The Oklahoman: Ignoring Real Problems (Op-Ed by Rep. Lucas)

Dec 16, 2009
In The News

Op-Ed

Earlier this year, President Obama announced his plan to reform our country’s financial system. After several months of debate, the House Financial Services Committee, of which I am a senior member, produced a more than 1,300-page bill that includes nine separate pieces of legislation — including two that had already passed the House. Last week, the House passed the bill by a slim margin.

In addition to dramatically expanding the power of the Federal Reserve and establishing a "credit czar” who will have virtually unlimited authority to restrict consumer choices and impose fees on financial institutions, H.R. 4173, the Wall Street Reform and Consumer Protection Act, would create a permanent bailout fund for "too big to fail” companies that make poor decisions. In order to pay for this, the bill will impose a $150 billion tax on financial institutions — a tax that will most certainly be passed down to consumers in the form of higher fees and restricted credit. If additional funds are needed, the American taxpayer will be on the hook once again.

Establishing a permanent bailout will only encourage the systemically risky behavior that originally led to the financial crisis. If financial institutions know they will not be held accountable for their poor mistakes, there is nothing to stop them from making more. The American people want accountability and responsibility on Wall Street — not more taxpayer-funded bailouts.

The federal government should never have gotten into the job of bailing out Wall Street and making bailouts a permanent way to handle "too big to fail” companies only compounds an already bad policy. This country already has a time-tested procedure for dealing with failing companies: bankruptcy. Bankruptcy would allow failing financial institutions to restructure and streamline their operations in an orderly fashion without rewarding risky behavior or using taxpayer money.

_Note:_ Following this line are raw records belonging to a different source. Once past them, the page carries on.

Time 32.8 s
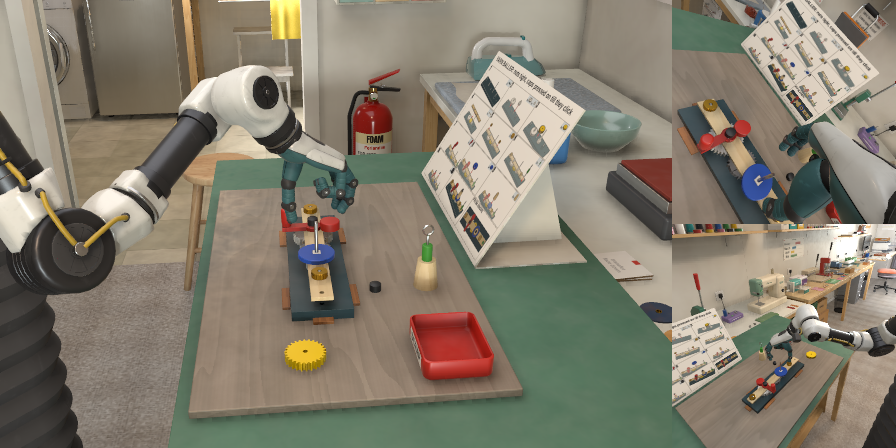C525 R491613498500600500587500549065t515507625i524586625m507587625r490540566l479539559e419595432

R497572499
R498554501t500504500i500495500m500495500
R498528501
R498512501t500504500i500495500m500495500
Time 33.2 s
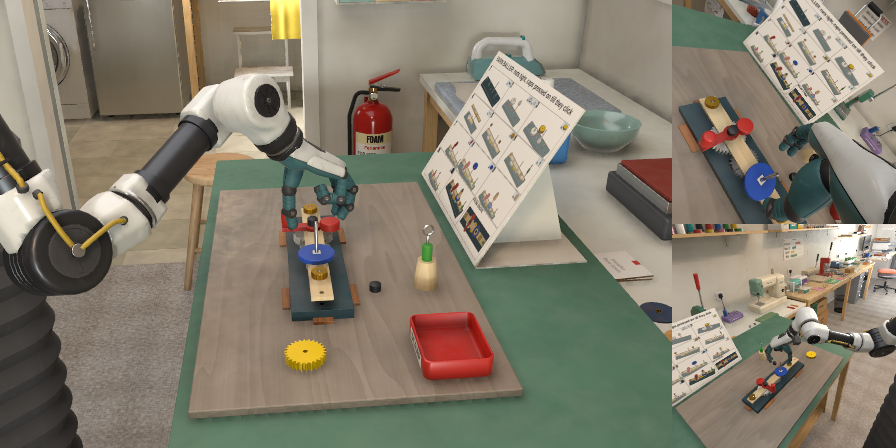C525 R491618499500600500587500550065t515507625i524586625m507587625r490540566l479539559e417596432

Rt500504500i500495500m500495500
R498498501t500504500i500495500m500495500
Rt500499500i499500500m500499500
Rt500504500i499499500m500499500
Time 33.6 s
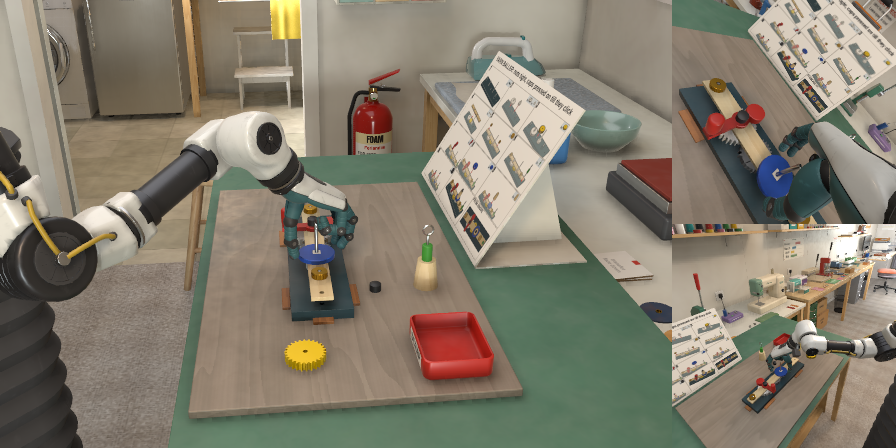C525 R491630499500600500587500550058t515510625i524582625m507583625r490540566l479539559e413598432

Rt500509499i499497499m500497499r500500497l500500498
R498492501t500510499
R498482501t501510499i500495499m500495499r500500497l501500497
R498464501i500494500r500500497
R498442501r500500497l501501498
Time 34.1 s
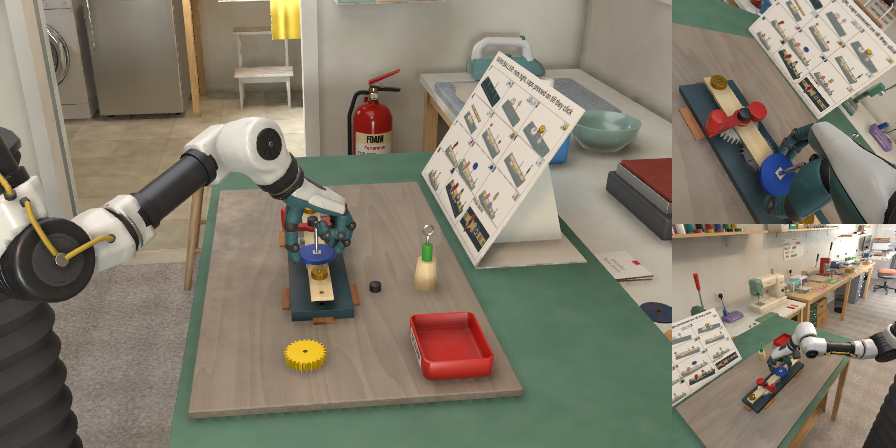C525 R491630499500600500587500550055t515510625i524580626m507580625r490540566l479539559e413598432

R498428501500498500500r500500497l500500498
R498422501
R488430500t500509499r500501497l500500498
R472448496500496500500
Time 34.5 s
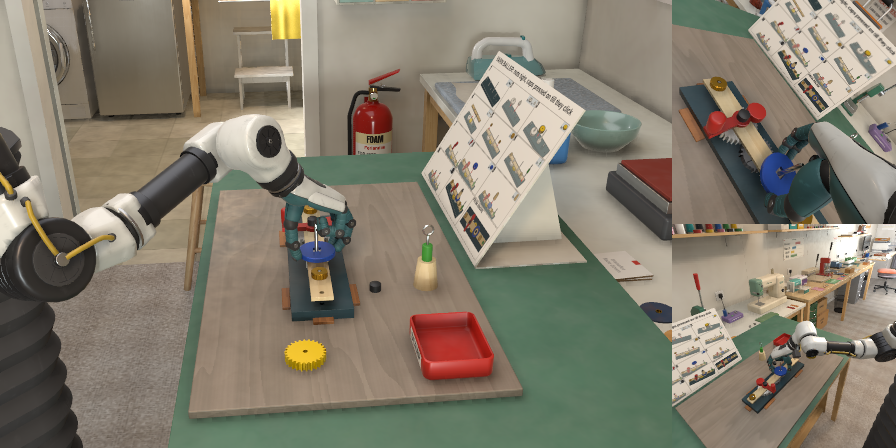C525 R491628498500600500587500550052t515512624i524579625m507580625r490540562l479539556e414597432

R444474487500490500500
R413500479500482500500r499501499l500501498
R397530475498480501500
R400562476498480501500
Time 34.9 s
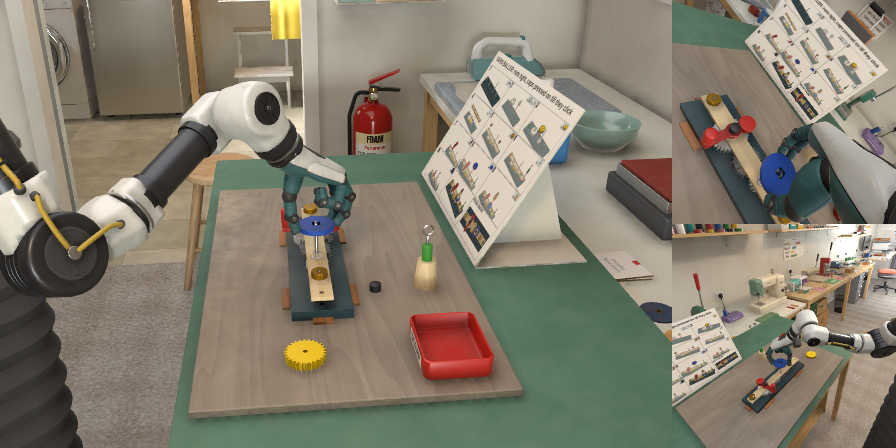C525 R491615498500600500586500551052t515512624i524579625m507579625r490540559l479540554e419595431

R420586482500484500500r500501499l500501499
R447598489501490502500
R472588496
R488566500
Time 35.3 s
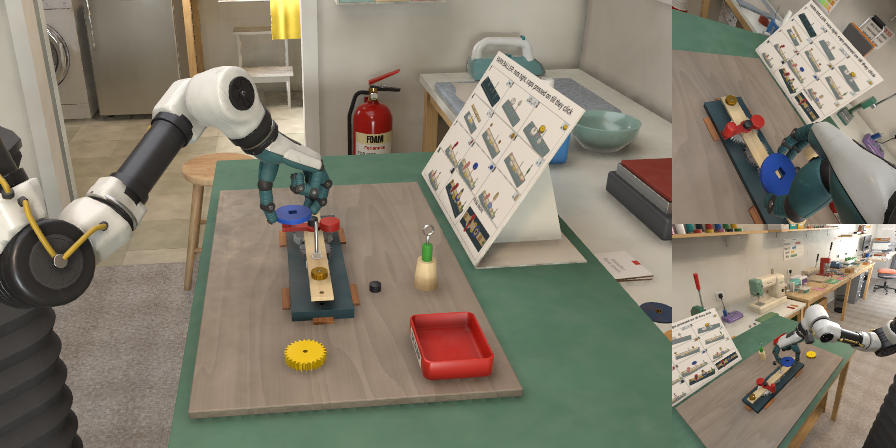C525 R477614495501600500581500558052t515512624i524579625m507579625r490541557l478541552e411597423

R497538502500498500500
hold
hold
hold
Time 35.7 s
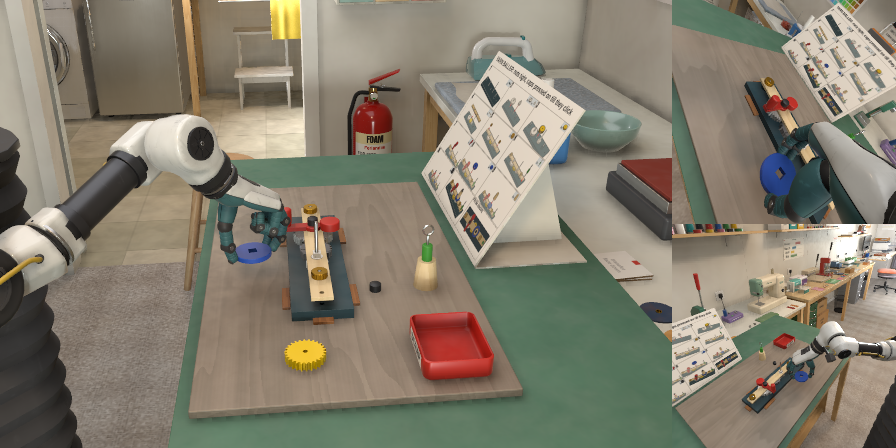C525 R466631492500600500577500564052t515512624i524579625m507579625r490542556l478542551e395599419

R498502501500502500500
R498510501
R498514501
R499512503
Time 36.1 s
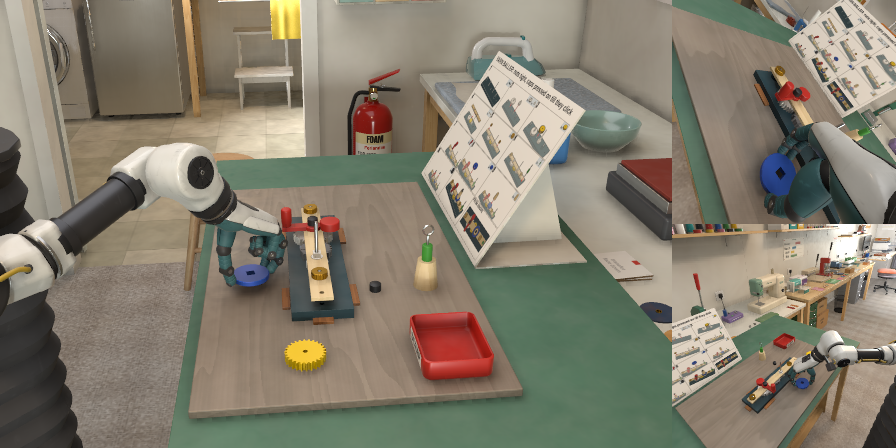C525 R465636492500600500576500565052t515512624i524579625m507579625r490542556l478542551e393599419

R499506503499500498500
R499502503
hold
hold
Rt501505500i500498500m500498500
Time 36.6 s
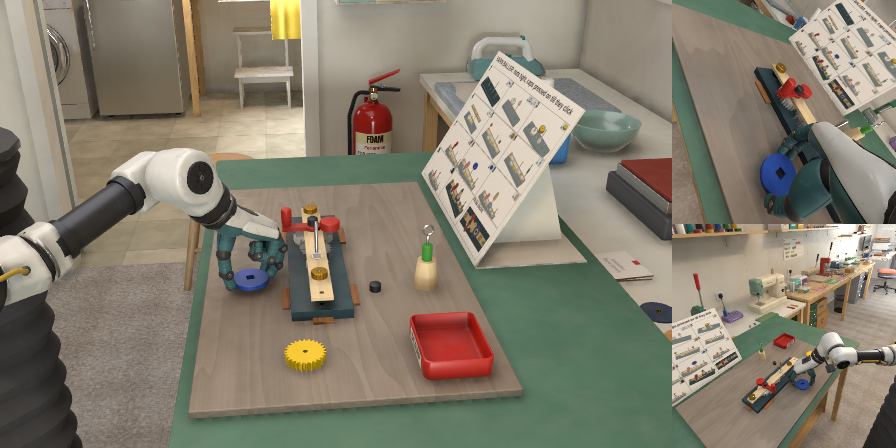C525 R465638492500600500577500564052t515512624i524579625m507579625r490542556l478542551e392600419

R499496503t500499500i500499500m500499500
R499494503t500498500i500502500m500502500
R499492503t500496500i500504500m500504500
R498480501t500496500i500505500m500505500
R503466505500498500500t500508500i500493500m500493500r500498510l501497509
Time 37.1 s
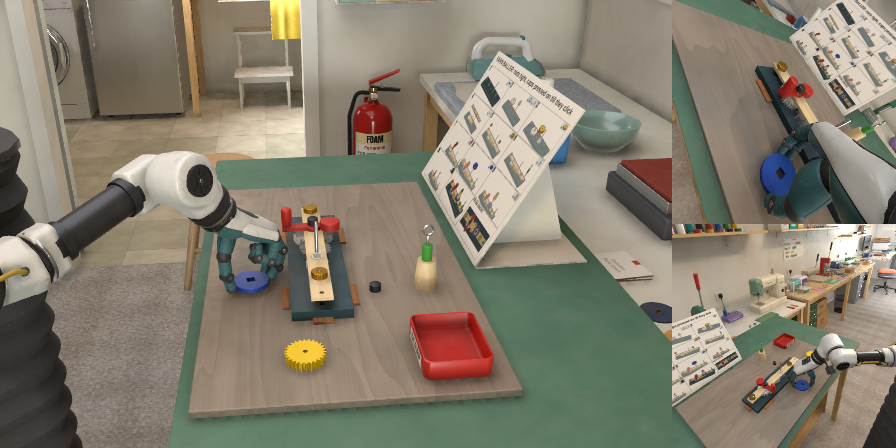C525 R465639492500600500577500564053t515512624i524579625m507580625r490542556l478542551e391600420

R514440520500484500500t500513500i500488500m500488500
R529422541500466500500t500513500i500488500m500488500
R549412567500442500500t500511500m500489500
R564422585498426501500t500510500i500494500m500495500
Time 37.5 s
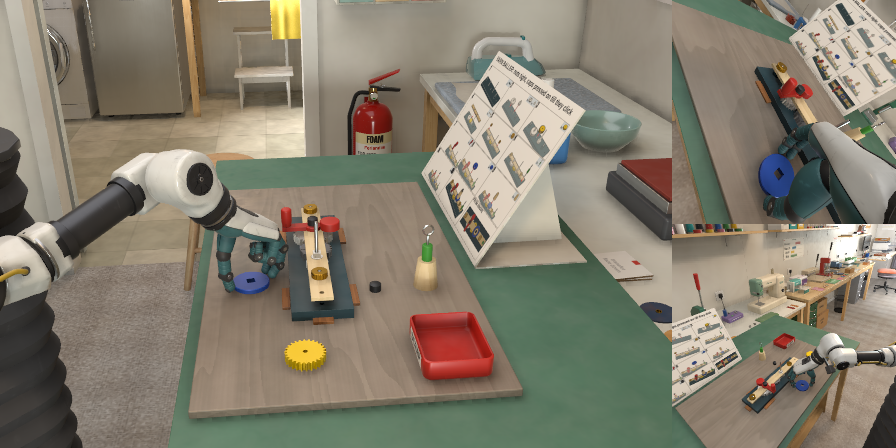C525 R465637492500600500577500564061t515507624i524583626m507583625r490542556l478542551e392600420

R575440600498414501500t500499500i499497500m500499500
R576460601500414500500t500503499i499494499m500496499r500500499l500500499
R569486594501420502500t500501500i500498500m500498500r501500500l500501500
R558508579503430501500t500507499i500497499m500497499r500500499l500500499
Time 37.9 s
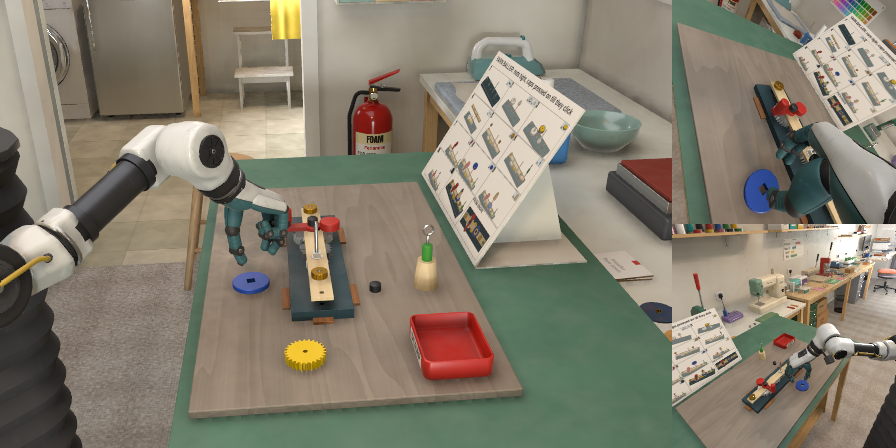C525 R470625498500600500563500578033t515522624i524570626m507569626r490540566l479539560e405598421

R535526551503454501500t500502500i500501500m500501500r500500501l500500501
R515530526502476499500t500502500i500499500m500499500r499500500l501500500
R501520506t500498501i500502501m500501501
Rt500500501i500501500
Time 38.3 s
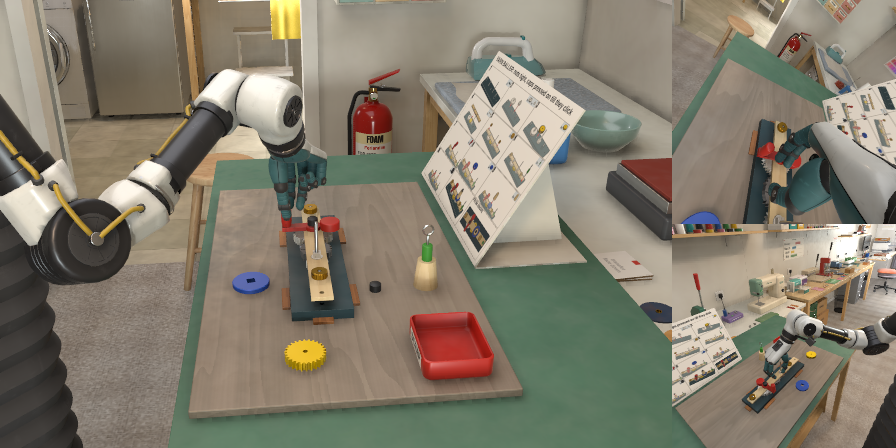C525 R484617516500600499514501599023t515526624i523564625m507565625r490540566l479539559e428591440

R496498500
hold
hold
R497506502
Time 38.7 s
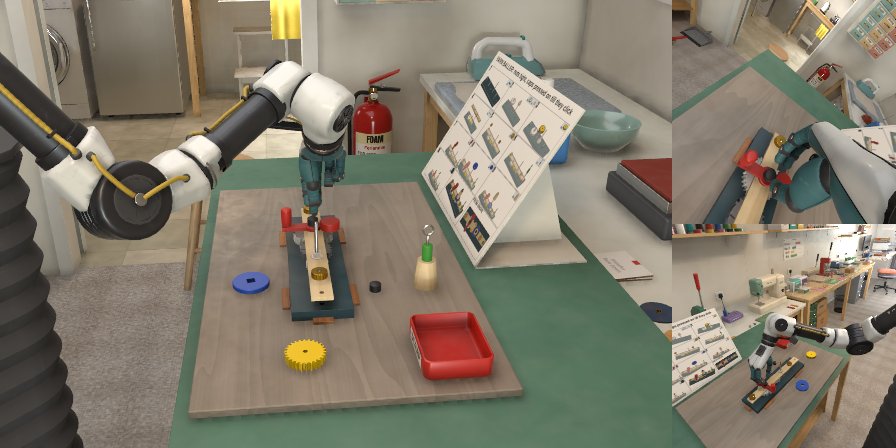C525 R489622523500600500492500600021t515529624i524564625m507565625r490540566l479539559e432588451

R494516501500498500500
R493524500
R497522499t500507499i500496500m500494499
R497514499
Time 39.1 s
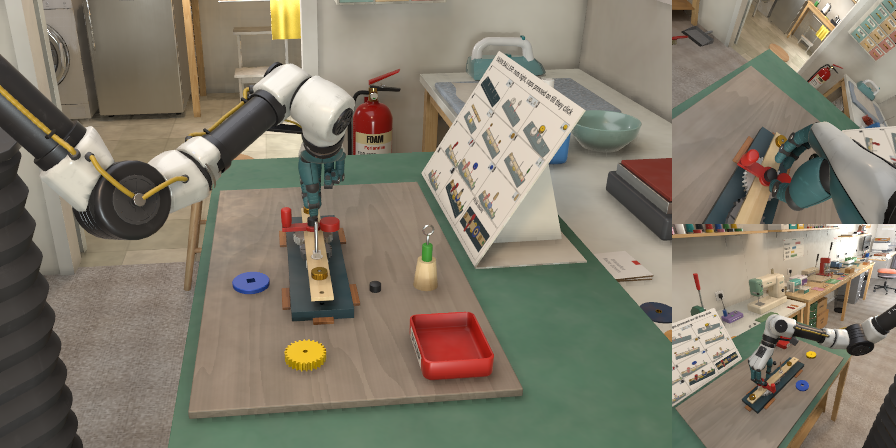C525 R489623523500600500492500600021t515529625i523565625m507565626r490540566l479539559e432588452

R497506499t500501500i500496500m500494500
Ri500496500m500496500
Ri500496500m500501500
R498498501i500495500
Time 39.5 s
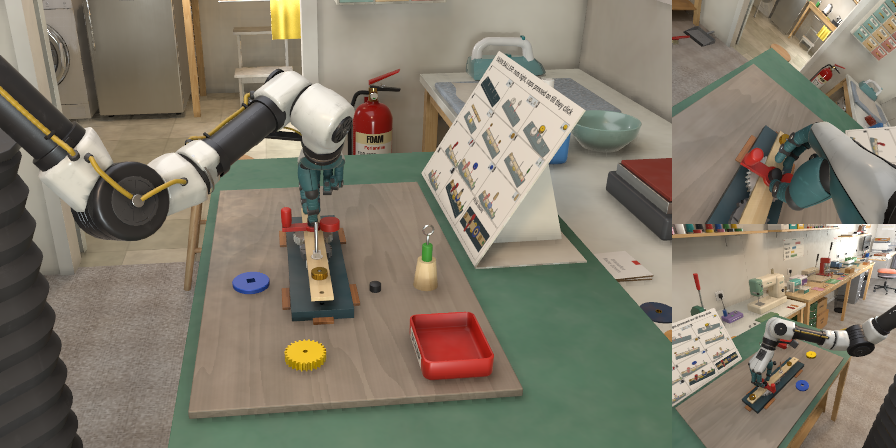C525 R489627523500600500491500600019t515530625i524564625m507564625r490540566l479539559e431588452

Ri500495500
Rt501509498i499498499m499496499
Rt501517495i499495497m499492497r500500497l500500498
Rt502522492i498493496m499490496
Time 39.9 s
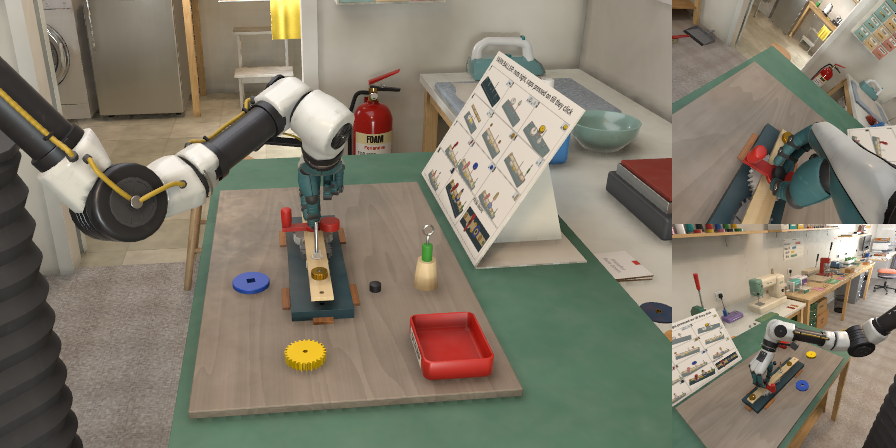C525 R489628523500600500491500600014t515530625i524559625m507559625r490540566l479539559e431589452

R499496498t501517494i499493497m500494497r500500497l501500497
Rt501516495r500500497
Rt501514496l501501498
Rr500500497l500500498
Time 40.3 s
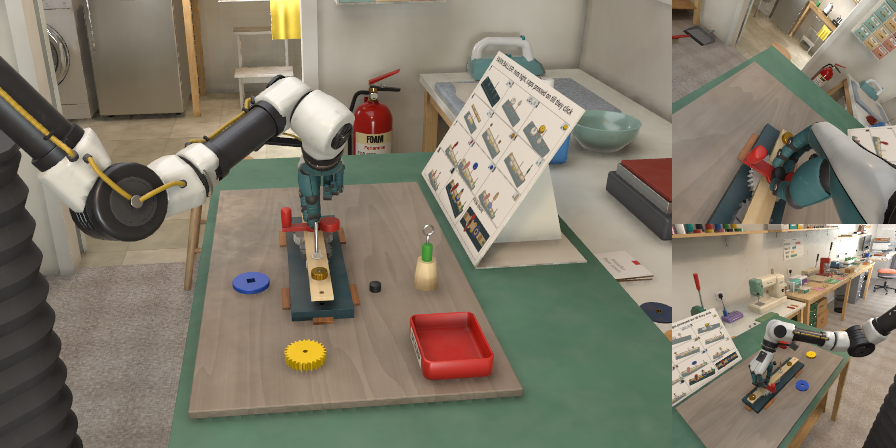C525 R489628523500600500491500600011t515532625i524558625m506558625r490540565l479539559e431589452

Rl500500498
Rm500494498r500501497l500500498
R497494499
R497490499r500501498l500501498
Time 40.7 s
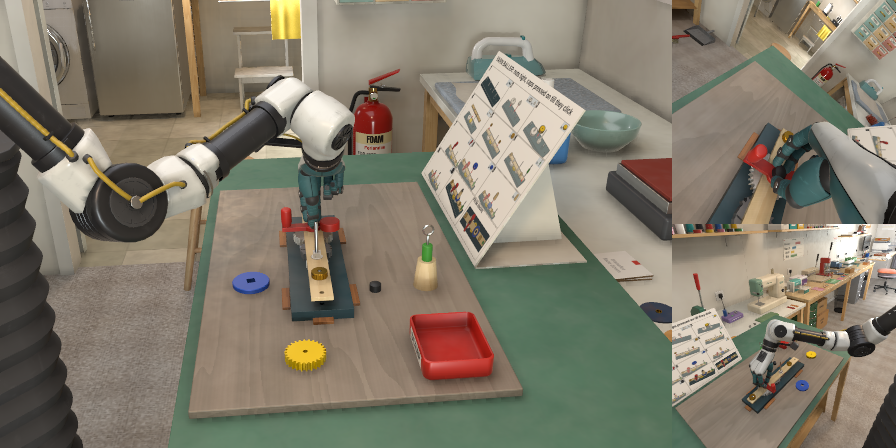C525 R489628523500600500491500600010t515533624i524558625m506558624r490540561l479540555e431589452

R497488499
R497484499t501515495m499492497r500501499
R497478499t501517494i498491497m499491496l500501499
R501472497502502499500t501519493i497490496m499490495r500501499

Regulatory reform of our financial system is needed. However, rather than using this opportunity to enact meaningful reform that creates financial stability and encourages economic growth, President Obama and Chairman Barney Frank have constructed a massive piece of legislation that restricts credit availability and does little to address the real problems in the financial industry. As a senior member of the House Financial Services Committee, I will continue to work with my colleagues to produce real regulatory reform.